Si cela ne fonctionne pas et que la situation génère toujours autant de sentiments négatifs (par exemple si vous perdez le sommeil à cause d’une interaction gênante avec votre boss), Olivier Sibony suggère qu’il pourrait être utile de consulter. « À ce moment-là, ce n’est plus un biais, c’est un problème sérieux. »
Pratiquez l’auto-compassion
Si on sent sa confiance en soi s’émousser, il peut être utile de pratiquer ce que Kristin Neff, professeure à l’Université du Texas, a été la première à définir comme de “l’auto-compassion” (self-compassion), comme l’explique cet article du Financial Times.
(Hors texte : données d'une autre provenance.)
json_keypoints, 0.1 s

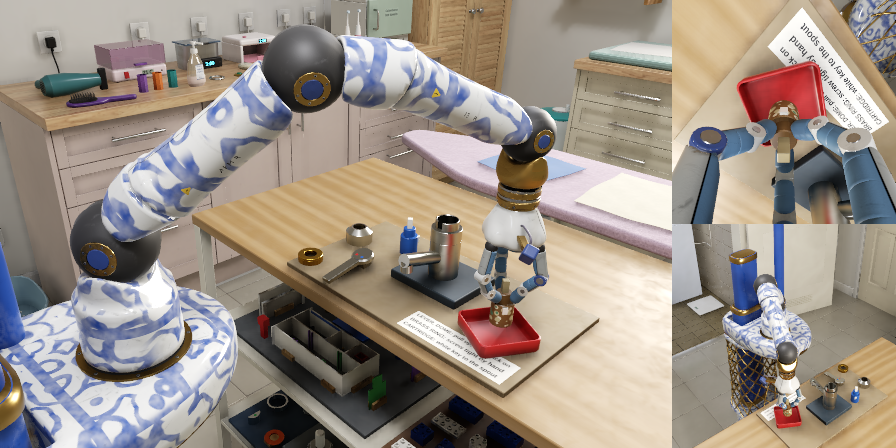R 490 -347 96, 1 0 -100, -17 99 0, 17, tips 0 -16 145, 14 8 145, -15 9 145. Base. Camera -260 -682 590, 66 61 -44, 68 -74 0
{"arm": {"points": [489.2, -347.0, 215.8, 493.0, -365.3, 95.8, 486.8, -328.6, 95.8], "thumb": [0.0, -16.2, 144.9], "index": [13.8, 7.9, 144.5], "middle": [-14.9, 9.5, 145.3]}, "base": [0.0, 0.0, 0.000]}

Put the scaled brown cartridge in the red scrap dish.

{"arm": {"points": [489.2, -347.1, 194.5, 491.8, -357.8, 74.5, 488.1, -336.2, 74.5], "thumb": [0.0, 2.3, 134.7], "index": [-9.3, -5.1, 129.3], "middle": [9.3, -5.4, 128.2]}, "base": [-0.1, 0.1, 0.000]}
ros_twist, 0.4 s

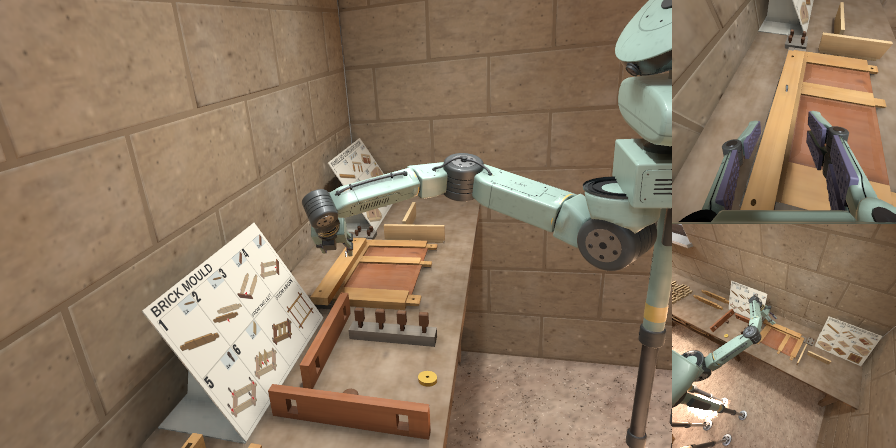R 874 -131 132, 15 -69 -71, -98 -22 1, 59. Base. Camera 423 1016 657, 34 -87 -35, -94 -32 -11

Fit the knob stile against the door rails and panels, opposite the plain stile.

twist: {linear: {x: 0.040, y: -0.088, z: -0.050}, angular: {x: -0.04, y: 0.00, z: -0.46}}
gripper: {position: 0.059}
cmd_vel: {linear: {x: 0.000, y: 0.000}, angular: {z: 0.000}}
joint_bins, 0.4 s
L’idée est d’appliquer à soi-même le traitement qu’on a naturellement tendance à réserver aux autres : si un collègue se trompe dans sa présentation, on ne le traite généralement pas d’idiot, donc pourquoi le faire avec soi-même ? Pour Kristin Neff, l’auto-compassion n’est pas qu’un état d’esprit, mais une série d’actions :
- Être sympa avec soi-même pour se calmer et s’apaiser après une interaction difficile (self-kindness) ;
- Se souvenir que tout le monde fait des erreurs et peut se sentir mortifié (common humanity) ;
- Prendre conscience de ses sentiments, y compris les émotions négatives, pour mieux les gérer (mindfulness).
Encouragez les changements sur votre lieu de travail
Enfin, pour ceux qui souffrent d’un manque de reconnaissance et sentent une aigreur poindre dans leurs relations de travail, il peut être utile de réévaluer leurs contributions et les attentes qui y sont liées. Pourrait-on mettre en place des processus pour recevoir plus systématiquement du feedback et des encouragements sur son travail ? Comment s’assurer que les idées de chacun soient prises en compte, même si elles ne sont pas adoptées ? Comment valoriser (y compris en termes d’avancement de carrière) des contributions difficiles à quantifier ? Et, si l’environnement de travail ne semble pas prêt à bouger, on peut aussi simplement se poser la question : que se passerait-il si on en faisait un peu moins ?
Dans tous les cas, lutter contre le très naturel effet de projecteur implique à la fois de se décentrer et de travailler sur sa confiance en soi. Un exercice d’équilibriste qui est au fond l’une des composantes incontournables du fait de vivre avec les autres.